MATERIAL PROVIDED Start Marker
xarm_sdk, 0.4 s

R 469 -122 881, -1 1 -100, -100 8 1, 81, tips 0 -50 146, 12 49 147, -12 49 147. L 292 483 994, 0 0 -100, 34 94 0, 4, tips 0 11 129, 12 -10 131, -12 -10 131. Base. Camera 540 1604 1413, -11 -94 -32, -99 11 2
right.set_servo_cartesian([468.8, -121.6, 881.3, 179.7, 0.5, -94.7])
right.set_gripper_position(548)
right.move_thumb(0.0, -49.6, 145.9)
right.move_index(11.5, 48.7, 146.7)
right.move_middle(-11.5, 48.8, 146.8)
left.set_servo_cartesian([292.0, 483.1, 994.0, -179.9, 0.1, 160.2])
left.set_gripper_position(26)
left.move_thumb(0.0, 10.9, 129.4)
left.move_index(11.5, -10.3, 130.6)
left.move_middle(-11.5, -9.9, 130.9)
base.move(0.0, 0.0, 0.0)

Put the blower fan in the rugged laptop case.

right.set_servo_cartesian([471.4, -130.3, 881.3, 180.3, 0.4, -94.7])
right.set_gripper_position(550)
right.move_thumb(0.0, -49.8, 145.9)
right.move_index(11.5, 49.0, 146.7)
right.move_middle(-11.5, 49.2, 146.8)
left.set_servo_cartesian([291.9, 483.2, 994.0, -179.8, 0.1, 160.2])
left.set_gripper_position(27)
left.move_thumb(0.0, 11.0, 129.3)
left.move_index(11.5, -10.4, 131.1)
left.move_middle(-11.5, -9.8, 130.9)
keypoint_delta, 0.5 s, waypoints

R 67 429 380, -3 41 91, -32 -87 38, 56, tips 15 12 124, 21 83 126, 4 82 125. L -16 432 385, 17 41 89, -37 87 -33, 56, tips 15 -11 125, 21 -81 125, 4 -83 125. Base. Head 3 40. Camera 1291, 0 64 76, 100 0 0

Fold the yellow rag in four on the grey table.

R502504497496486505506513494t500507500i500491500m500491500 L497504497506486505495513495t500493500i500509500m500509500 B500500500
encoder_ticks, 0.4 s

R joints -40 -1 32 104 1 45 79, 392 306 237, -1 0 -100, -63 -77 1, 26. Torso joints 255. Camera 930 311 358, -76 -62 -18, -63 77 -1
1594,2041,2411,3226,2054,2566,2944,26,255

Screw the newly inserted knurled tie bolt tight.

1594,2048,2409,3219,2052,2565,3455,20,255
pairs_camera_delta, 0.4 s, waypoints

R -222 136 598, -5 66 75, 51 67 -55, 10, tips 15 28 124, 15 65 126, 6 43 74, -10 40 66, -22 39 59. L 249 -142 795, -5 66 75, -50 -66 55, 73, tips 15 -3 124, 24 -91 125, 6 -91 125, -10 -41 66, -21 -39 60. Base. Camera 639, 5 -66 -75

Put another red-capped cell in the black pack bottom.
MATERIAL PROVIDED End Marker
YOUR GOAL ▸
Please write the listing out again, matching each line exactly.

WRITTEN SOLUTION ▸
xarm_sdk, 0.4 s

R 469 -122 881, -1 1 -100, -100 8 1, 81, tips 0 -50 146, 12 49 147, -12 49 147. L 292 483 994, 0 0 -100, 34 94 0, 4, tips 0 11 129, 12 -10 131, -12 -10 131. Base. Camera 540 1604 1413, -11 -94 -32, -99 11 2
right.set_servo_cartesian([468.8, -121.6, 881.3, 179.7, 0.5, -94.7])
right.set_gripper_position(548)
right.move_thumb(0.0, -49.6, 145.9)
right.move_index(11.5, 48.7, 146.7)
right.move_middle(-11.5, 48.8, 146.8)
left.set_servo_cartesian([292.0, 483.1, 994.0, -179.9, 0.1, 160.2])
left.set_gripper_position(26)
left.move_thumb(0.0, 10.9, 129.4)
left.move_index(11.5, -10.3, 130.6)
left.move_middle(-11.5, -9.9, 130.9)
base.move(0.0, 0.0, 0.0)

Put the blower fan in the rugged laptop case.

right.set_servo_cartesian([471.4, -130.3, 881.3, 180.3, 0.4, -94.7])
right.set_gripper_position(550)
right.move_thumb(0.0, -49.8, 145.9)
right.move_index(11.5, 49.0, 146.7)
right.move_middle(-11.5, 49.2, 146.8)
left.set_servo_cartesian([291.9, 483.2, 994.0, -179.8, 0.1, 160.2])
left.set_gripper_position(27)
left.move_thumb(0.0, 11.0, 129.3)
left.move_index(11.5, -10.4, 131.1)
left.move_middle(-11.5, -9.8, 130.9)
keypoint_delta, 0.5 s, waypoints

R 67 429 380, -3 41 91, -32 -87 38, 56, tips 15 12 124, 21 83 126, 4 82 125. L -16 432 385, 17 41 89, -37 87 -33, 56, tips 15 -11 125, 21 -81 125, 4 -83 125. Base. Head 3 40. Camera 1291, 0 64 76, 100 0 0

Fold the yellow rag in four on the grey table.

R502504497496486505506513494t500507500i500491500m500491500 L497504497506486505495513495t500493500i500509500m500509500 B500500500
encoder_ticks, 0.4 s

R joints -40 -1 32 104 1 45 79, 392 306 237, -1 0 -100, -63 -77 1, 26. Torso joints 255. Camera 930 311 358, -76 -62 -18, -63 77 -1
1594,2041,2411,3226,2054,2566,2944,26,255

Screw the newly inserted knurled tie bolt tight.

1594,2048,2409,3219,2052,2565,3455,20,255
pairs_camera_delta, 0.4 s, waypoints

R -222 136 598, -5 66 75, 51 67 -55, 10, tips 15 28 124, 15 65 126, 6 43 74, -10 40 66, -22 39 59. L 249 -142 795, -5 66 75, -50 -66 55, 73, tips 15 -3 124, 24 -91 125, 6 -91 125, -10 -41 66, -21 -39 60. Base. Camera 639, 5 -66 -75

Put another red-capped cell in the black pack bottom.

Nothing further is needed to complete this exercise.